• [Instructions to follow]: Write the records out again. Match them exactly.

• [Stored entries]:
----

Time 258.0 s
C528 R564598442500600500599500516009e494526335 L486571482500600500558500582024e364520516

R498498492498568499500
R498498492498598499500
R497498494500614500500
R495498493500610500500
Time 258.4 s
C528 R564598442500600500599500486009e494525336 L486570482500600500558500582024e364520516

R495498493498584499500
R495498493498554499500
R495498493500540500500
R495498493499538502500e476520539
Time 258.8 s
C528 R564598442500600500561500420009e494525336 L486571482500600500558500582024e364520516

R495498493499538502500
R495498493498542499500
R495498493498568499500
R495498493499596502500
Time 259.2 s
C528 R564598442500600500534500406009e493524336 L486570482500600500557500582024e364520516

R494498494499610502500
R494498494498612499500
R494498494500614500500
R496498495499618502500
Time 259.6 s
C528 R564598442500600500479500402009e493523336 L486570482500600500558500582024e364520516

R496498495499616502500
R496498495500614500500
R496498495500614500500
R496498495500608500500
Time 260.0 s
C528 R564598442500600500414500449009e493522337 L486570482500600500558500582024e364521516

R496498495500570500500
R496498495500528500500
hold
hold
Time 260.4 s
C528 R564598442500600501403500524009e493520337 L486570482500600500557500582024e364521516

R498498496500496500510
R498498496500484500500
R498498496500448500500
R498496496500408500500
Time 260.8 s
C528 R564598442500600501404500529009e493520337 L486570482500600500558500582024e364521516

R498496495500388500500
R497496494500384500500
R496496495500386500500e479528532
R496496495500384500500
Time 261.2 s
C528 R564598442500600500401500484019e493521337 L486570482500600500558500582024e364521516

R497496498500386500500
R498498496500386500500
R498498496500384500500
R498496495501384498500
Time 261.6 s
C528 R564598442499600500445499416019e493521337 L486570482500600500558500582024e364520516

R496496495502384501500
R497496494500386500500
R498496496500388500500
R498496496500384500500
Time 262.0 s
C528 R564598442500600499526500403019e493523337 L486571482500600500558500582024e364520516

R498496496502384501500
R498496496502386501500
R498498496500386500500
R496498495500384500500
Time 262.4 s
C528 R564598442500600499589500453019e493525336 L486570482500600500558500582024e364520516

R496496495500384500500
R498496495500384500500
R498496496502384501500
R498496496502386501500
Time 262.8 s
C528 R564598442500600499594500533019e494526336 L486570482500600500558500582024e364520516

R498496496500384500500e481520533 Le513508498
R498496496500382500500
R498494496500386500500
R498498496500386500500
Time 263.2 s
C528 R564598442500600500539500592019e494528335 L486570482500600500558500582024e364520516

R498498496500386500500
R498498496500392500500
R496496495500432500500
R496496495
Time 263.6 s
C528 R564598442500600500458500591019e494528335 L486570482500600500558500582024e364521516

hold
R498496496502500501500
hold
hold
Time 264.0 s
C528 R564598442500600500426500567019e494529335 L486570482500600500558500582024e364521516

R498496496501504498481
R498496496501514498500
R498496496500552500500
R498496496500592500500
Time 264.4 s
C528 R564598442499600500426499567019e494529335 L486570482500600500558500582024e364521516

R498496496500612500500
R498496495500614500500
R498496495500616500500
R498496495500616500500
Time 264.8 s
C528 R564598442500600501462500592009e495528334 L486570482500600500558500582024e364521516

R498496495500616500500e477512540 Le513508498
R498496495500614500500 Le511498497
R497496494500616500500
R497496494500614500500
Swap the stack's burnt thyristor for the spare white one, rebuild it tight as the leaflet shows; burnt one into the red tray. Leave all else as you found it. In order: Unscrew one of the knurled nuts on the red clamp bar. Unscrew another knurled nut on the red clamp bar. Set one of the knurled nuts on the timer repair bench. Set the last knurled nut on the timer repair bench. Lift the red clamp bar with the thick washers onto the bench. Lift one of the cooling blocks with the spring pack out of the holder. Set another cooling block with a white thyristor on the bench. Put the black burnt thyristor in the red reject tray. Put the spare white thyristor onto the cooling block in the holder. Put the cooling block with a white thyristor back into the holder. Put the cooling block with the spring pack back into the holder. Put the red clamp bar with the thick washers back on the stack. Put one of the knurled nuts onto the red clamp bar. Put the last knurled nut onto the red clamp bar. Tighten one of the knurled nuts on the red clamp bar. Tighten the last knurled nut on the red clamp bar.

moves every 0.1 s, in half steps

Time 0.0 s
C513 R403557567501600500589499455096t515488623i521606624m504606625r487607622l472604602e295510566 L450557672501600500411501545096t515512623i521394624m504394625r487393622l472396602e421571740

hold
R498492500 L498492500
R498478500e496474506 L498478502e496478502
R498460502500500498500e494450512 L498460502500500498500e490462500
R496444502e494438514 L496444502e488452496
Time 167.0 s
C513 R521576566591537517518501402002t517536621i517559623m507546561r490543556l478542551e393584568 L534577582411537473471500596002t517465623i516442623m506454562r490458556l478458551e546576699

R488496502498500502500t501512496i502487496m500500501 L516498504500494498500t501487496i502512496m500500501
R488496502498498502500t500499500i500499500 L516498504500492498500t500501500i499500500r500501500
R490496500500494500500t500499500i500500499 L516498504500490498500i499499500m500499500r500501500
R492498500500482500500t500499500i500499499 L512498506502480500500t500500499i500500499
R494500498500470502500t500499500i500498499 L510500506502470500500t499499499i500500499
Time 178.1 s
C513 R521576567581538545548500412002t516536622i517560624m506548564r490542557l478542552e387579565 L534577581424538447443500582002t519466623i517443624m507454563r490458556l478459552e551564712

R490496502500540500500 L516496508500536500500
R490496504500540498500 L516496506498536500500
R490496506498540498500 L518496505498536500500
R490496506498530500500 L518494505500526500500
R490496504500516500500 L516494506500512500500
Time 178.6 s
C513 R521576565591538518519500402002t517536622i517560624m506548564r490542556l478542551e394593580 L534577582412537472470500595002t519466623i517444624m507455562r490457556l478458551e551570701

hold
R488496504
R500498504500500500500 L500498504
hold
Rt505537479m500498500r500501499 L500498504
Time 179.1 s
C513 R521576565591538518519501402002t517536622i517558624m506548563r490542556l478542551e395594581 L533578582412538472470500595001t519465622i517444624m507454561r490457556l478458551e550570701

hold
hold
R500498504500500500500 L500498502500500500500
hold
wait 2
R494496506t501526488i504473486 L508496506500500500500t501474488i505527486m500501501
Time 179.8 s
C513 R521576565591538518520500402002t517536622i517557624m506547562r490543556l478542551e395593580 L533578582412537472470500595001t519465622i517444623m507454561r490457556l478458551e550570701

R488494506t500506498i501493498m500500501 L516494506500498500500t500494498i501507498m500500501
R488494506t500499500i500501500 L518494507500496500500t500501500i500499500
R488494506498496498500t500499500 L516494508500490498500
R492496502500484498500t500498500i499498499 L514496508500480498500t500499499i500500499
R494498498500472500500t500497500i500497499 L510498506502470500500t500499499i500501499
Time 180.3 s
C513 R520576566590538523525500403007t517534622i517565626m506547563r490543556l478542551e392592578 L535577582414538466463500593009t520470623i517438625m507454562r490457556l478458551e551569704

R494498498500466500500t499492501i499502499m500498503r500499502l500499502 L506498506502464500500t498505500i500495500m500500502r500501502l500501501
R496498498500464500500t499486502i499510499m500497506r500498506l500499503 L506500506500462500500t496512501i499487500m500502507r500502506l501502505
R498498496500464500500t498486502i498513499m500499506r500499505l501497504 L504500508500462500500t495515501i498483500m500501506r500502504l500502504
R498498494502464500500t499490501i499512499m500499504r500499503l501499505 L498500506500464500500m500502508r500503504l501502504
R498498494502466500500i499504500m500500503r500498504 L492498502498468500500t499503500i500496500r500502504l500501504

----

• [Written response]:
Time 258.0 s
C528 R564598442500600500599500516009e494526335 L486571482500600500558500582024e364520516

R498498492498568499500
R498498492498598499500
R497498494500614500500
R495498493500610500500
Time 258.4 s
C528 R564598442500600500599500486009e494525336 L486570482500600500558500582024e364520516

R495498493498584499500
R495498493498554499500
R495498493500540500500
R495498493499538502500e476520539
Time 258.8 s
C528 R564598442500600500561500420009e494525336 L486571482500600500558500582024e364520516

R495498493499538502500
R495498493498542499500
R495498493498568499500
R495498493499596502500
Time 259.2 s
C528 R564598442500600500534500406009e493524336 L486570482500600500557500582024e364520516

R494498494499610502500
R494498494498612499500
R494498494500614500500
R496498495499618502500
Time 259.6 s
C528 R564598442500600500479500402009e493523336 L486570482500600500558500582024e364520516

R496498495499616502500
R496498495500614500500
R496498495500614500500
R496498495500608500500
Time 260.0 s
C528 R564598442500600500414500449009e493522337 L486570482500600500558500582024e364521516

R496498495500570500500
R496498495500528500500
hold
hold
Time 260.4 s
C528 R564598442500600501403500524009e493520337 L486570482500600500557500582024e364521516

R498498496500496500510
R498498496500484500500
R498498496500448500500
R498496496500408500500
Time 260.8 s
C528 R564598442500600501404500529009e493520337 L486570482500600500558500582024e364521516

R498496495500388500500
R497496494500384500500
R496496495500386500500e479528532
R496496495500384500500
Time 261.2 s
C528 R564598442500600500401500484019e493521337 L486570482500600500558500582024e364521516

R497496498500386500500
R498498496500386500500
R498498496500384500500
R498496495501384498500
Time 261.6 s
C528 R564598442499600500445499416019e493521337 L486570482500600500558500582024e364520516

R496496495502384501500
R497496494500386500500
R498496496500388500500
R498496496500384500500
Time 262.0 s
C528 R564598442500600499526500403019e493523337 L486571482500600500558500582024e364520516

R498496496502384501500
R498496496502386501500
R498498496500386500500
R496498495500384500500
Time 262.4 s
C528 R564598442500600499589500453019e493525336 L486570482500600500558500582024e364520516

R496496495500384500500
R498496495500384500500
R498496496502384501500
R498496496502386501500
Time 262.8 s
C528 R564598442500600499594500533019e494526336 L486570482500600500558500582024e364520516

R498496496500384500500e481520533 Le513508498
R498496496500382500500
R498494496500386500500
R498498496500386500500
Time 263.2 s
C528 R564598442500600500539500592019e494528335 L486570482500600500558500582024e364520516

R498498496500386500500
R498498496500392500500
R496496495500432500500
R496496495
Time 263.6 s
C528 R564598442500600500458500591019e494528335 L486570482500600500558500582024e364521516

hold
R498496496502500501500
hold
hold
Time 264.0 s
C528 R564598442500600500426500567019e494529335 L486570482500600500558500582024e364521516

R498496496501504498481
R498496496501514498500
R498496496500552500500
R498496496500592500500
Time 264.4 s
C528 R564598442499600500426499567019e494529335 L486570482500600500558500582024e364521516

R498496496500612500500
R498496495500614500500
R498496495500616500500
R498496495500616500500
Time 264.8 s
C528 R564598442500600501462500592009e495528334 L486570482500600500558500582024e364521516

R498496495500616500500e477512540 Le513508498
R498496495500614500500 Le511498497
R497496494500616500500
R497496494500614500500
Swap the stack's burnt thyristor for the spare white one, rebuild it tight as the leaflet shows; burnt one into the red tray. Leave all else as you found it. In order: Unscrew one of the knurled nuts on the red clamp bar. Unscrew another knurled nut on the red clamp bar. Set one of the knurled nuts on the timer repair bench. Set the last knurled nut on the timer repair bench. Lift the red clamp bar with the thick washers onto the bench. Lift one of the cooling blocks with the spring pack out of the holder. Set another cooling block with a white thyristor on the bench. Put the black burnt thyristor in the red reject tray. Put the spare white thyristor onto the cooling block in the holder. Put the cooling block with a white thyristor back into the holder. Put the cooling block with the spring pack back into the holder. Put the red clamp bar with the thick washers back on the stack. Put one of the knurled nuts onto the red clamp bar. Put the last knurled nut onto the red clamp bar. Tighten one of the knurled nuts on the red clamp bar. Tighten the last knurled nut on the red clamp bar.

moves every 0.1 s, in half steps

Time 0.0 s
C513 R403557567501600500589499455096t515488623i521606624m504606625r487607622l472604602e295510566 L450557672501600500411501545096t515512623i521394624m504394625r487393622l472396602e421571740

hold
R498492500 L498492500
R498478500e496474506 L498478502e496478502
R498460502500500498500e494450512 L498460502500500498500e490462500
R496444502e494438514 L496444502e488452496
Time 167.0 s
C513 R521576566591537517518501402002t517536621i517559623m507546561r490543556l478542551e393584568 L534577582411537473471500596002t517465623i516442623m506454562r490458556l478458551e546576699

R488496502498500502500t501512496i502487496m500500501 L516498504500494498500t501487496i502512496m500500501
R488496502498498502500t500499500i500499500 L516498504500492498500t500501500i499500500r500501500
R490496500500494500500t500499500i500500499 L516498504500490498500i499499500m500499500r500501500
R492498500500482500500t500499500i500499499 L512498506502480500500t500500499i500500499
R494500498500470502500t500499500i500498499 L510500506502470500500t499499499i500500499
Time 178.1 s
C513 R521576567581538545548500412002t516536622i517560624m506548564r490542557l478542552e387579565 L534577581424538447443500582002t519466623i517443624m507454563r490458556l478459552e551564712

R490496502500540500500 L516496508500536500500
R490496504500540498500 L516496506498536500500
R490496506498540498500 L518496505498536500500
R490496506498530500500 L518494505500526500500
R490496504500516500500 L516494506500512500500
Time 178.6 s
C513 R521576565591538518519500402002t517536622i517560624m506548564r490542556l478542551e394593580 L534577582412537472470500595002t519466623i517444624m507455562r490457556l478458551e551570701

hold
R488496504
R500498504500500500500 L500498504
hold
Rt505537479m500498500r500501499 L500498504
Time 179.1 s
C513 R521576565591538518519501402002t517536622i517558624m506548563r490542556l478542551e395594581 L533578582412538472470500595001t519465622i517444624m507454561r490457556l478458551e550570701

hold
hold
R500498504500500500500 L500498502500500500500
hold
wait 2
R494496506t501526488i504473486 L508496506500500500500t501474488i505527486m500501501
Time 179.8 s
C513 R521576565591538518520500402002t517536622i517557624m506547562r490543556l478542551e395593580 L533578582412537472470500595001t519465622i517444623m507454561r490457556l478458551e550570701

R488494506t500506498i501493498m500500501 L516494506500498500500t500494498i501507498m500500501
R488494506t500499500i500501500 L518494507500496500500t500501500i500499500
R488494506498496498500t500499500 L516494508500490498500
R492496502500484498500t500498500i499498499 L514496508500480498500t500499499i500500499
R494498498500472500500t500497500i500497499 L510498506502470500500t500499499i500501499
Time 180.3 s
C513 R520576566590538523525500403007t517534622i517565626m506547563r490543556l478542551e392592578 L535577582414538466463500593009t520470623i517438625m507454562r490457556l478458551e551569704

R494498498500466500500t499492501i499502499m500498503r500499502l500499502 L506498506502464500500t498505500i500495500m500500502r500501502l500501501
R496498498500464500500t499486502i499510499m500497506r500498506l500499503 L506500506500462500500t496512501i499487500m500502507r500502506l501502505
R498498496500464500500t498486502i498513499m500499506r500499505l501497504 L504500508500462500500t495515501i498483500m500501506r500502504l500502504
R498498494502464500500t499490501i499512499m500499504r500499503l501499505 L498500506500464500500m500502508r500503504l501502504
R498498494502466500500i499504500m500500503r500498504 L492498502498468500500t499503500i500496500r500502504l500501504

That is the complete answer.